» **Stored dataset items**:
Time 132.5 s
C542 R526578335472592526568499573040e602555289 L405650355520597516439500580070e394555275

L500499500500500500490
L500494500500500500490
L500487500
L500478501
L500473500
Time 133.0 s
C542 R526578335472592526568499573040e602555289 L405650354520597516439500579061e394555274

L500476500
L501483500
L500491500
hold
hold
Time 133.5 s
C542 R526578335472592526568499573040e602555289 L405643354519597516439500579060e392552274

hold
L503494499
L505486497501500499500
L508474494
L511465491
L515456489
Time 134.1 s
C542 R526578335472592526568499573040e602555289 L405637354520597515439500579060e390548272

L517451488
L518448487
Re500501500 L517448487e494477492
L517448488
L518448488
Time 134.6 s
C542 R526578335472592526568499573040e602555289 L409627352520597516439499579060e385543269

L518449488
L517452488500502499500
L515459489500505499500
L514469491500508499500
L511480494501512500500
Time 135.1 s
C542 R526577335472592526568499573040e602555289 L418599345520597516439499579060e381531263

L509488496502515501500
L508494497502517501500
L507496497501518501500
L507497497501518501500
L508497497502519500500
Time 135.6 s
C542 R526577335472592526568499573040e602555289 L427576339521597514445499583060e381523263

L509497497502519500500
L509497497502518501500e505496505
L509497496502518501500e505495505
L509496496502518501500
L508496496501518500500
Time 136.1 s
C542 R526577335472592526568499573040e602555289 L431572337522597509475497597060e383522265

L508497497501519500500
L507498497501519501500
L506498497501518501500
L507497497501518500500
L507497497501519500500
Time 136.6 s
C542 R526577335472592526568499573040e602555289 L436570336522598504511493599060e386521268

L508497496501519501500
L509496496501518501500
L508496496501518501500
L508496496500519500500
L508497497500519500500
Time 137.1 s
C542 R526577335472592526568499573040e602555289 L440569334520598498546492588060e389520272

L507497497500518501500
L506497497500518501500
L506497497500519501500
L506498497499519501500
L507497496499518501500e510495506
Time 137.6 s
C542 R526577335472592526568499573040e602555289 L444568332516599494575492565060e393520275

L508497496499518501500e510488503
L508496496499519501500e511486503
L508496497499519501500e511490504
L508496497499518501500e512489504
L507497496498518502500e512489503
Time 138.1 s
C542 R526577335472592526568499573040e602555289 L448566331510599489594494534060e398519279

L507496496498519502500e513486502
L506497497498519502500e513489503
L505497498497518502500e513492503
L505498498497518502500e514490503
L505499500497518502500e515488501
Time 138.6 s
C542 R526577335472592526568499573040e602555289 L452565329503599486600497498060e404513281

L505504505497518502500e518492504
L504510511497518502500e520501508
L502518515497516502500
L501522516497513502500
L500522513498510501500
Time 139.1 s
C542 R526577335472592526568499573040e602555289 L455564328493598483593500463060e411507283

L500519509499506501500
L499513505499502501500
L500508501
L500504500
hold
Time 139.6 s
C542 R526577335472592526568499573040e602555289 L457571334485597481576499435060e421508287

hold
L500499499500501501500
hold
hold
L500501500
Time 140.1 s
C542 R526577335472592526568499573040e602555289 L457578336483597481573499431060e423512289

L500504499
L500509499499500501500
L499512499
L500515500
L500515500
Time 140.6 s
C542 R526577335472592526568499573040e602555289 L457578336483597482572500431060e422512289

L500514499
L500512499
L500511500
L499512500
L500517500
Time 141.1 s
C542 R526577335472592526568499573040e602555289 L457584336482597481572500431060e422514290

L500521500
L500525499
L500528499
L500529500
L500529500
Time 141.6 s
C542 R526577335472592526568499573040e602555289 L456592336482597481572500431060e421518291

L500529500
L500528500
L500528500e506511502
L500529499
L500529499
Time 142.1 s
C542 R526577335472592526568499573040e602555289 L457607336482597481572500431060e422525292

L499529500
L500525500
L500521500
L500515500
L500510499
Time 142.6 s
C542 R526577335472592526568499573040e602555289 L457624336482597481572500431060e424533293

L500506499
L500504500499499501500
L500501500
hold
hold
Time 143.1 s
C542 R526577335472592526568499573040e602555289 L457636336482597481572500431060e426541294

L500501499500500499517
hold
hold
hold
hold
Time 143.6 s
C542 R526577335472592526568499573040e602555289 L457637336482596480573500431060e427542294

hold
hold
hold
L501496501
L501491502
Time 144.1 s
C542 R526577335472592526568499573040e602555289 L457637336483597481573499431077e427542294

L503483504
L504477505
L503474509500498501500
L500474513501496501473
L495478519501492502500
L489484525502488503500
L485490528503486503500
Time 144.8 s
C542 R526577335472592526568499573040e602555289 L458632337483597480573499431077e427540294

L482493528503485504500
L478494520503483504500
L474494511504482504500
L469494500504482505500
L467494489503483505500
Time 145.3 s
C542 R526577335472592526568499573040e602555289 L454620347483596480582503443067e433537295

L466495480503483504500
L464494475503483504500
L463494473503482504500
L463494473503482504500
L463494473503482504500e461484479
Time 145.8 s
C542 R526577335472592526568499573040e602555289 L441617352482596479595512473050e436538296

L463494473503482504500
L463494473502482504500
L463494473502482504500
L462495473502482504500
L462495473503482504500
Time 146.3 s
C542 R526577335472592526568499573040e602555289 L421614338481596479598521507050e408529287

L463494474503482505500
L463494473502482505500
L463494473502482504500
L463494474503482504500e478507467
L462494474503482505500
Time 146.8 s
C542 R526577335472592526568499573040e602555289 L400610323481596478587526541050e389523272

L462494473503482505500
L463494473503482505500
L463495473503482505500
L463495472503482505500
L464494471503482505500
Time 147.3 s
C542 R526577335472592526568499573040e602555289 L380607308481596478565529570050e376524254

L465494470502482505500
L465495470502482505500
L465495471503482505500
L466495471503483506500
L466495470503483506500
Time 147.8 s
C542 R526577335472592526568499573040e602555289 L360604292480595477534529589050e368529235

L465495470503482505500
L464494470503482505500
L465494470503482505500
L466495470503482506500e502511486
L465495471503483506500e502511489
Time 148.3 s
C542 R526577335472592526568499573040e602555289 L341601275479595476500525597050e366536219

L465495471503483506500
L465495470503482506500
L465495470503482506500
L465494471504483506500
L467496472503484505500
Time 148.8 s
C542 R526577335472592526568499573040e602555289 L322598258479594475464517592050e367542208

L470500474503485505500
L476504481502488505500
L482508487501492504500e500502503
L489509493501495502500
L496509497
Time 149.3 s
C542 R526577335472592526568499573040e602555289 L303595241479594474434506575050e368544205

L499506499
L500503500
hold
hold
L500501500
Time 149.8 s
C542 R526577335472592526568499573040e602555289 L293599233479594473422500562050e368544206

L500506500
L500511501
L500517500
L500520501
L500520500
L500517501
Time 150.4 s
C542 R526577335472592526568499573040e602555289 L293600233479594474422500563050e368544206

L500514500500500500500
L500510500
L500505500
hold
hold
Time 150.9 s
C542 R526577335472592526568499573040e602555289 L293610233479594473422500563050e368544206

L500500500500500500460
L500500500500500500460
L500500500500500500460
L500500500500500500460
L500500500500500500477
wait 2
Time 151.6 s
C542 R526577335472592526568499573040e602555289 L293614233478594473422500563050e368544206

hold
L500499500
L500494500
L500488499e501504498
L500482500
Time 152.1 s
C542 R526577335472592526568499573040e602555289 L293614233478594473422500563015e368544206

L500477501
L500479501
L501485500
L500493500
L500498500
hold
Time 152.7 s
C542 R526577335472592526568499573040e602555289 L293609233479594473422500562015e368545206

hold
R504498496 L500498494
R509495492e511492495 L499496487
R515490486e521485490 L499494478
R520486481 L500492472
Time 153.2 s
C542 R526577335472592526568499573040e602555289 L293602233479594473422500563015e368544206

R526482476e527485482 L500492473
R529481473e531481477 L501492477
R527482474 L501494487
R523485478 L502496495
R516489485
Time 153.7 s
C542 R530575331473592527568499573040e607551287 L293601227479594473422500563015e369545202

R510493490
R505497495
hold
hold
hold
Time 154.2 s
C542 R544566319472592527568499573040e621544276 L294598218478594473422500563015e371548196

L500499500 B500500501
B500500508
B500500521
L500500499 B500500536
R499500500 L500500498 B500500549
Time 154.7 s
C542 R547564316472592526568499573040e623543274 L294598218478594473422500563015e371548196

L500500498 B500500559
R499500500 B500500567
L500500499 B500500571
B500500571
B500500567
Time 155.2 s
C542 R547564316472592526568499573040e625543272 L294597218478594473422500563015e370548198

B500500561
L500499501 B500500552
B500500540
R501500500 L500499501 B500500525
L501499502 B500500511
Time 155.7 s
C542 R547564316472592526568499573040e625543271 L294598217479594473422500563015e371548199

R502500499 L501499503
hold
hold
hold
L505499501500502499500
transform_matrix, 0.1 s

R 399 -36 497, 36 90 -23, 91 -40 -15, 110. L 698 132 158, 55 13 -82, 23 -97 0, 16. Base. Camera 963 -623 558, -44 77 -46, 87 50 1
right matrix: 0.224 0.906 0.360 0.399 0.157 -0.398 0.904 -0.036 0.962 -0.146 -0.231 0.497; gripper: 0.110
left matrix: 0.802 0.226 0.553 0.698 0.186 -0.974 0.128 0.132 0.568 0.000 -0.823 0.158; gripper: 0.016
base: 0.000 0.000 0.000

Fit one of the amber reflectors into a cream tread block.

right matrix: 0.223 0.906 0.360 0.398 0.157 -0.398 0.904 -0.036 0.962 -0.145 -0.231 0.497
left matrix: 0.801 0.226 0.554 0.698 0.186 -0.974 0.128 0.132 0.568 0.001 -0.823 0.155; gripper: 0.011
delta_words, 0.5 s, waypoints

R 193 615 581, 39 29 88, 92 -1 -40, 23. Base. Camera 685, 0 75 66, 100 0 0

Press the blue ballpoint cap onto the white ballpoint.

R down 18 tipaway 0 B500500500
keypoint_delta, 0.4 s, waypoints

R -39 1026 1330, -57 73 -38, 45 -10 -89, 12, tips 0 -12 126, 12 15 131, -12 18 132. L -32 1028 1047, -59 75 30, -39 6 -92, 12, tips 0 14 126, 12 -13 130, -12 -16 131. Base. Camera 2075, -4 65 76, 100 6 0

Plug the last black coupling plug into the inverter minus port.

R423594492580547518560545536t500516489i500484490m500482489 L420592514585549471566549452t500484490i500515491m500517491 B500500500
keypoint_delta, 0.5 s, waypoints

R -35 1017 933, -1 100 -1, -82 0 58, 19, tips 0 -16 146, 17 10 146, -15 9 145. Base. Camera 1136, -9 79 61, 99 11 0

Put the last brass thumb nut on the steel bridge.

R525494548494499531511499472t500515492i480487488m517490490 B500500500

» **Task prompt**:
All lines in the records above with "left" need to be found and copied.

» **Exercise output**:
left matrix: 0.802 0.226 0.553 0.698 0.186 -0.974 0.128 0.132 0.568 0.000 -0.823 0.158; gripper: 0.016
left matrix: 0.801 0.226 0.554 0.698 0.186 -0.974 0.128 0.132 0.568 0.001 -0.823 0.155; gripper: 0.011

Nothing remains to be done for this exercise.